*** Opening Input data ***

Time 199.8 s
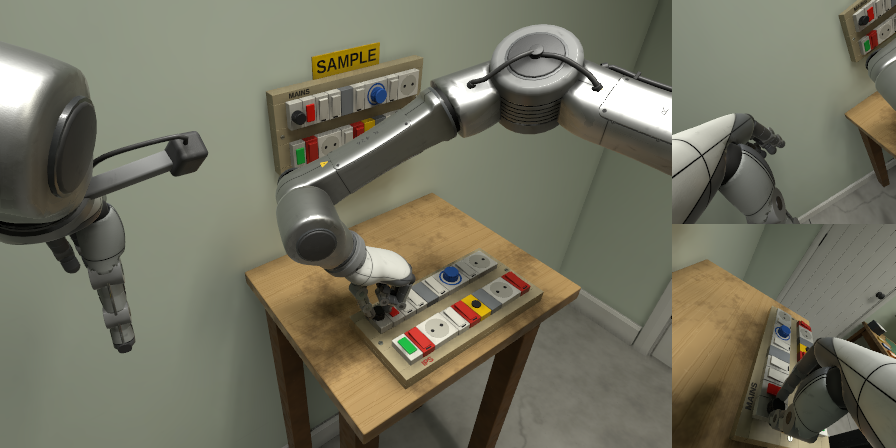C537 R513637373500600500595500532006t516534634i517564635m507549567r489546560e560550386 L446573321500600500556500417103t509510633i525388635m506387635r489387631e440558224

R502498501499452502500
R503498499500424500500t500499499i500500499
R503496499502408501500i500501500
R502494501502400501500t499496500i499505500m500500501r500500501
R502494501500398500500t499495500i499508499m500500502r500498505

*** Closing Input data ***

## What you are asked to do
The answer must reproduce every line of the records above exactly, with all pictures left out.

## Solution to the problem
Time 199.8 s
C537 R513637373500600500595500532006t516534634i517564635m507549567r489546560e560550386 L446573321500600500556500417103t509510633i525388635m506387635r489387631e440558224

R502498501499452502500
R503498499500424500500t500499499i500500499
R503496499502408501500i500501500
R502494501502400501500t499496500i499505500m500500501r500500501
R502494501500398500500t499495500i499508499m500500502r500498505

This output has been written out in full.